Maryland Smith Research / July 24, 2018

Speediness Isn't The Same For All Physicians

Depending On Expertise, Physicians Vary In How Quickly They Adopt New Information

Speediness Isn't The Same For All Physicians

How do high-performing organizations learn and adapt their routines and procedures? Do they look to constantly bring new information into their processes? Are they quick to adopt new ways of doing things at the individual and organizational levels?

Researchers at the University of Maryland’s Robert H. Smith School of Business sought to answer those questions, examining not only individuals within the organization, but also how the interplay between organizational and individual characteristics enhances or inhibits assimilation of newly available information.

Their study focused on the treatment of coronary arterial disease, examining how organizations and professionals would adapt amid new multi-level information diffusion. The information was the introduction of a landmark 2006 guideline for the use of coronary stents, issued by the American Heart Association and the American College of Cardiology, which recommended limiting stents for low severity heart disease patients.

The researchers empirically examined how individual physicians with different types of expertise — some general and some specialized — vary in the speed they adopt the new information.

They studied spillovers in learning as well, finding that organizations that responded swiftly to new information typically possessed expert physicians, and were also subject to intra-organizational externalities through peer effects. “Using quantitative and qualitative approaches, we find both individual and organizational expertise affects changes in practice,” they wrote.

The research reveals that experts who had deliberate practice tended to react faster to new information. Those with more general forms of expertise, such as tenure or elite education, meanwhile, didn’t exhibit such responses.

The researchers say their findings may have applications in other fields, such as education, law and consulting, where intensive knowledge work and complex technology play prominent roles. They caution, however, that the results should be interpreted cautiously, because of the potential influence of other outside factors.

“Theoretically, we believe this interplay between macro-level organizational factors that create an environment conducive for learning and adaptation, and micro-level human capital that enables individuals to respond positively within such organizational environments, is a more nuanced, and ultimately more precise, depiction of how learning takes place within fast-moving institutionalized fields.”

Ritu Agarwal, senior associate dean for research, and the Robert H. Smith Dean’s Chair of Information Systems at the Smith School, says the latest research could hold “significant implications” for the medical profession.
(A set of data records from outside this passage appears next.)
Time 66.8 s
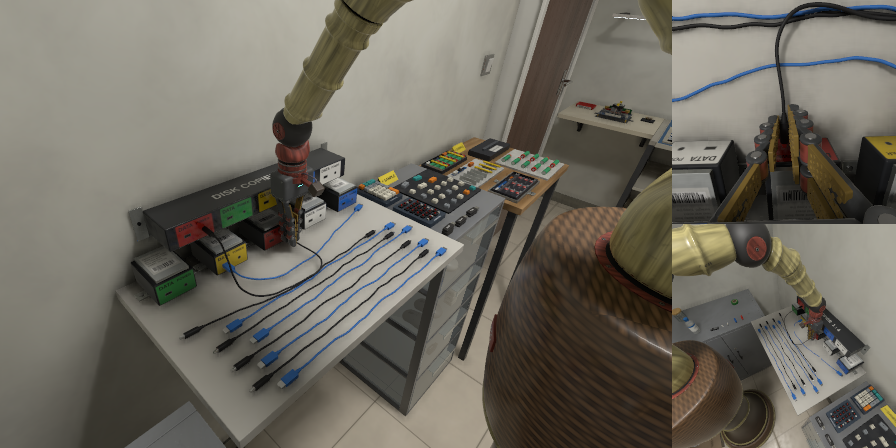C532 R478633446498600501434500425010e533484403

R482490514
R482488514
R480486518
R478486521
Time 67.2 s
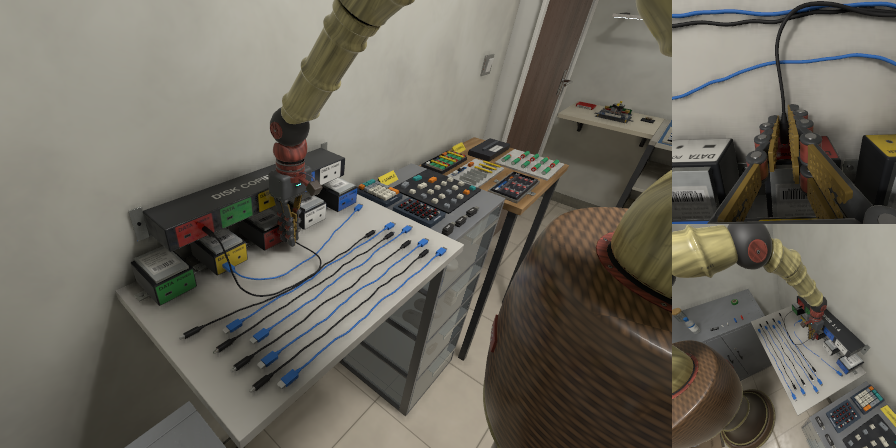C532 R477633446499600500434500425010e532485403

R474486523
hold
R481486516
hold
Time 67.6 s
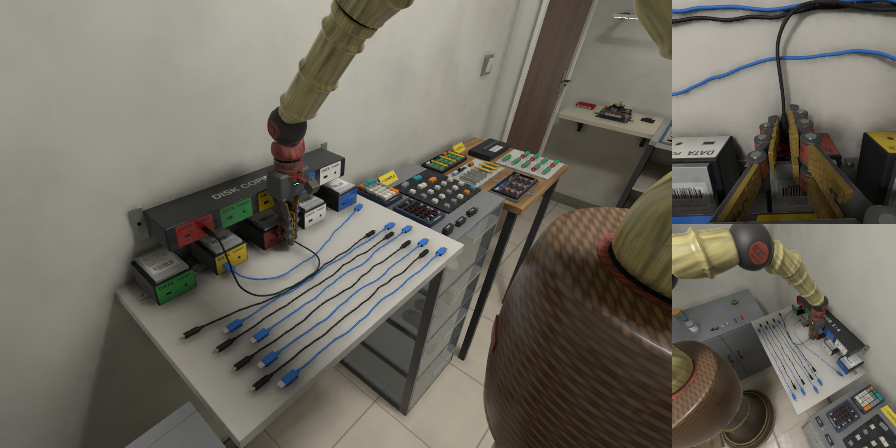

Agarwal, who authored the paper with Smith School colleagues Rajshree Agarwal and Anandasivam Gopal, and the University of Minnesota’s Brad N. Greenwood, is also the the founder and director of the Smith School’s Center for Health Information and Decision Systems.

Adherence to guidelines significantly improves clinical care outcomes, so the researchers surmised that the appropriate reaction, from an economic perspective, should be “an immediate and sharp drop in the stenting rate.” The researchers concluded, therefore, that the fact that the response across agents of all levels of expertise was not immediate did present cause for concern.

In fact, they computed the economic burden of the relatively slow response. They assumed that the 3.5 percent stenting rate for low-severity SCAD patients in 2010 was stable, meaning that roughly 35,500 patients in the sample would have been subjected to unnecessary stenting procedures. At $17,000 per procedure, that would translate to an avoidable burden of roughly $603 million in the state of Florida. Given how pervasive SCAD and the practice of stenting are, the costs associated with the delay would be substantial, likely reaching into the tens of billions of dollars.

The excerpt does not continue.